I think it's totally ok to say, "Sorry if it didn't come across that way, but I'm really just interested in talking professionally." Many women have had previous bad experiences and react with that in mind. It's ok to clarify.
I am fasdf. Basically, I had already been so misunderstood, I thought the best approach was to say no more on the matter. Given how seriously she misunderstood one comment, who's to say how she could misinterpret another? (thinking that I was implying she was unattractive, etc.) She would say, as a group of us headed to an event, etc., "XXXX, we're just going to this as friends, I'm not interested in dating you, you know that, right?" (she would literally say things like this). I'd just nod and say "mmhmm" because anything else felt risky.
Yeah that's a tough situation to navigate if you know the other person isn't a rational actor.
In my experience, you have two real options:
1. Add no new information
2. Add new information as unambiguously as possible
I've personally found that dealing with the matter up front and letting the issue burn itself out is the best long term approach to keeping your own sanity.
There's a technique to the second one for making sure your bases are covered professionally since you're in potentially risky territory. Part of it is reporting what's happening to your manager and HR (paper trail). The second part is saying something like "Look, I'm not interested in you, never was. You're not even my friend. You're my co-worker, and we're going to hang out with co-workers. Are you okay with that?"
That's too bad. Maybe there is nothing you can do, since your nod and "mmhmmm" was not noticed. Maybe you have to mention a girlfriend to maintain symmetry, or something. It is uncomfortable to be misunderstood in this way; it's not necessarily all under your control. For what it's worth, I think it's fine to say directly, "I'm not interested in dating you," and let the chips fall where they may, but I understand that makes some people uncomfortable.
"Letting the chips fall where they may" can include permanent unemployability. Let's just say I'm not going to be asking anyone else to catch up over coffee.
One can't live one's whole life worried about this. When I (female) ask male colleagues etc for informational interviews, work coffee, other meetings, I face the same problem. All you can do is be clear in the first place and exit gracefully if misunderstanding persists.
"Hey, I'm really interested in your experience teaching kids how to create GUIs using tkinter. Could I ask you about that over coffee?" If there's a persistent misunderstanding that this is a romantic conversation, you just gotta leave it -- nothing else to do.
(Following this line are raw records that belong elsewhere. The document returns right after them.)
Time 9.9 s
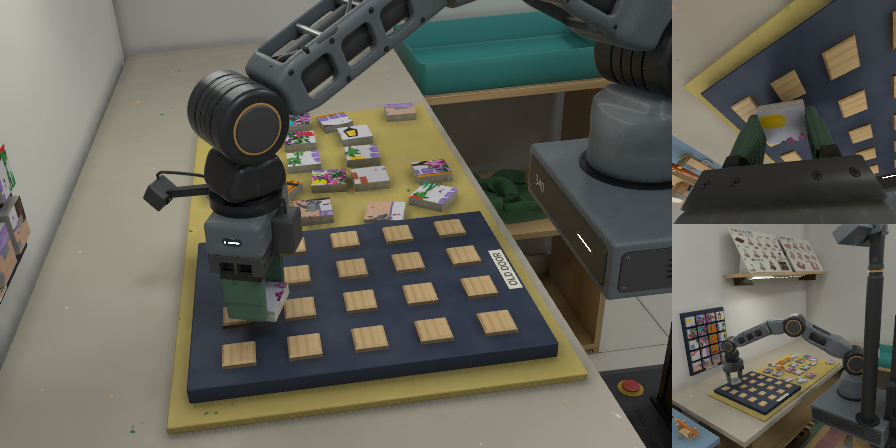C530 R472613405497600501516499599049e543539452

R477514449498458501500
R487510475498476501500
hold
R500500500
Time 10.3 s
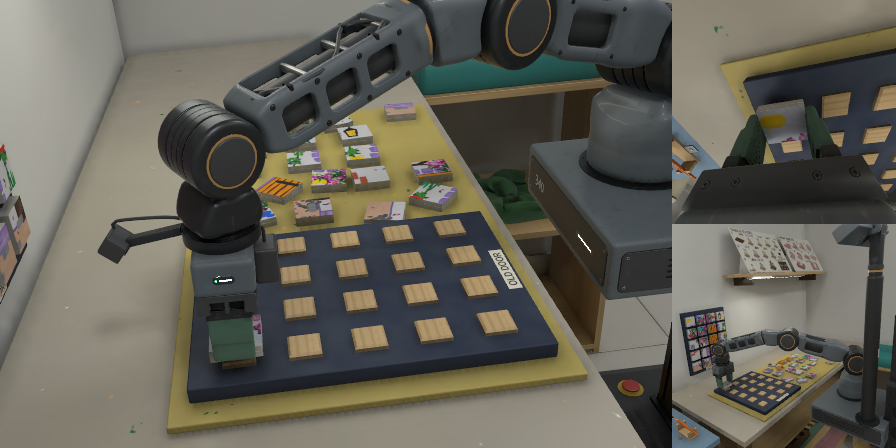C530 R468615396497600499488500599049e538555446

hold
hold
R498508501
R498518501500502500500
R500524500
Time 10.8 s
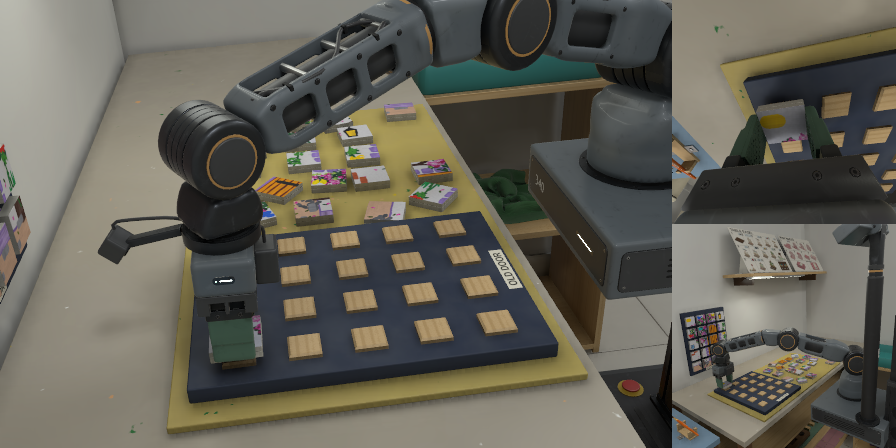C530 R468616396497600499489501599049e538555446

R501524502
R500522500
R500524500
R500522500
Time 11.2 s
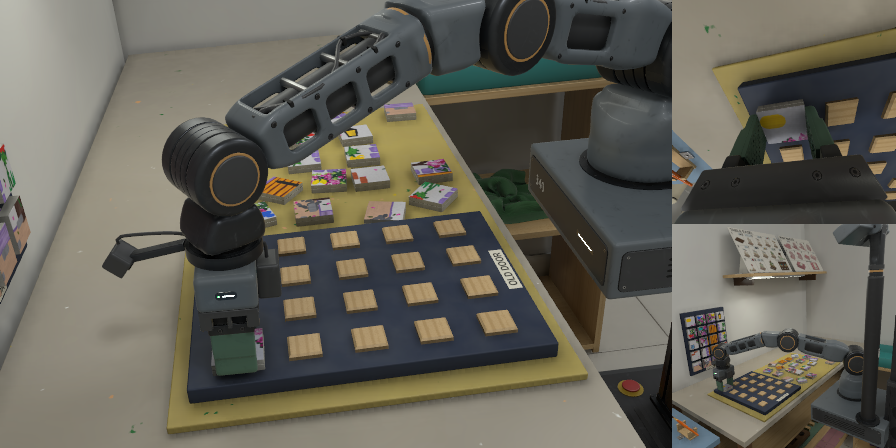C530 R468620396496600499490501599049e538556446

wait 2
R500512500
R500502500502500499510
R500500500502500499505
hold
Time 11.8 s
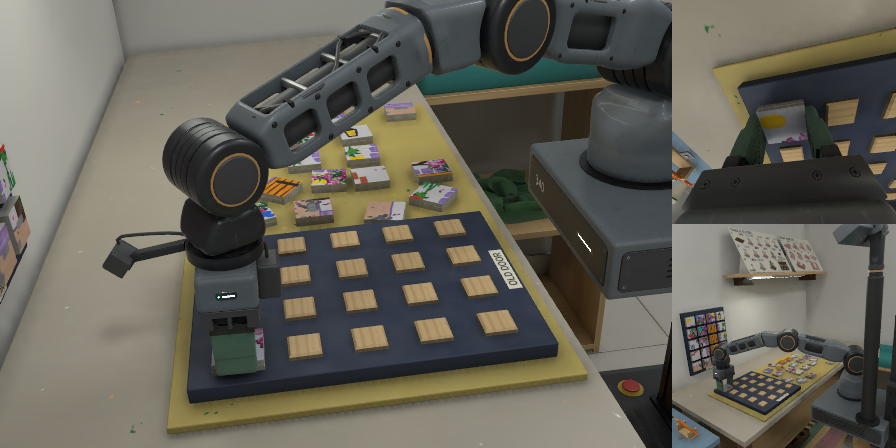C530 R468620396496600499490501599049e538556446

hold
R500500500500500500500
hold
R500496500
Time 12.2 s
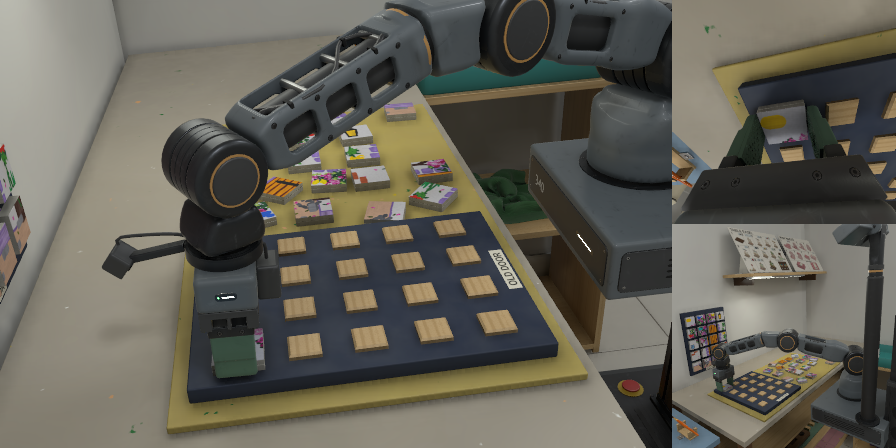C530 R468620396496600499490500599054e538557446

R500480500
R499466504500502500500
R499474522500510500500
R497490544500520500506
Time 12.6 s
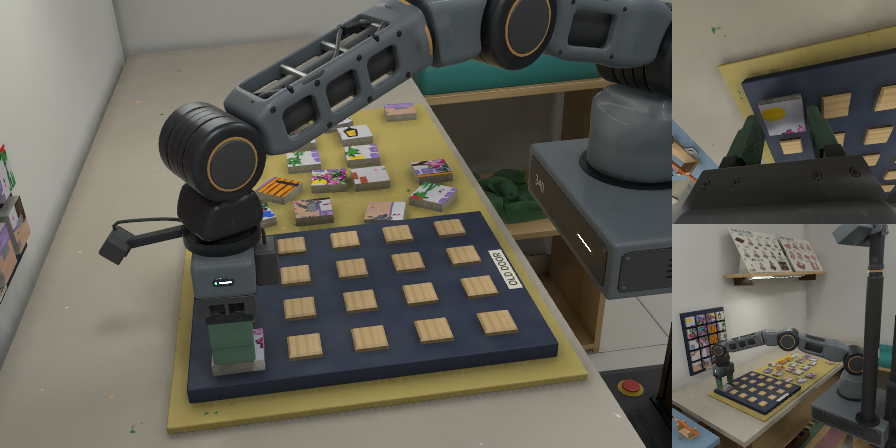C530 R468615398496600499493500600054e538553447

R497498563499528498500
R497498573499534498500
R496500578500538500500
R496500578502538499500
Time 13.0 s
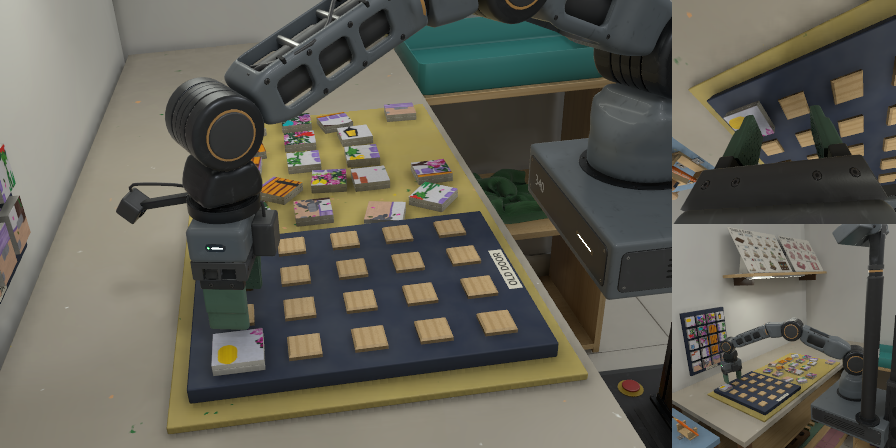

If you're going to take it that way, don't interact with humans ever. You do you, my friend. But that's black-and-white illogical thinking. "Once I asked a woman to discuss a tech thing and then she mentioned her boyfriend forever." Who cares? One person had a hangup or a bad experience, and the horrible outcome is that she mentioned her boyfriend a few times. Try again with someone else, guy or gal. Try asking two people to coffee at once. There won't be any tragedies if you are polite and professional.
>the horrible outcome is that she mentioned her boyfriend a few times.
You're missing the point. The horrible outcome is that she will forever hold the irrational concern that you're hitting on her. It will colour everything you say or do.
I think he/she got the point, but just doesn't see it as a big deal. I don't either, though I can understand the hesitation.
The parent poster's point is that you really can't let that bother you, and that in situations like these a thicker skin for awkwardness pared with straightforward but polite communication will serve you better in the long run.
Since my bad experience inviting a female colleague out to coffee, I've never really gotten too socially close to my female colleagues, and it has harmed neither my professional career nor my social life. I have female friends, I just don't make them at work.
There will always be people who take things you say or do the wrong way. That just comes with the territory. If you want to be good at your tech job, you won't be able to avoid working with other people in some form, so you might as well make the best of it.
Your best move is to play the game with both hands above the table, not to avoid playing the game at all.
Here's a suggestion for what to say: "Sounds like there's some sort of misunderstanding. I'm not interested in you as anything more than a coworker. We're on the same team and I need to know how to work with you. If you don't want coffee how about we just chat sometime in a meeting room?"
If they're still being weird about it, then it's probably worth discussing with your manager because that other person is probably generally difficult to work with. Also to cover your own ass from the specter of future sexual harassment issues if that's what you're worried about.
If you're just worried about the other person making it weird... I don't mean to dismiss the concern, but there are plenty of weird people out there, and it's unimportant in the grand scheme of things.
This can swing both ways of course. I've had situations where colleagues were interested in me, and got nasty when I made sure they knew it was professional coffee.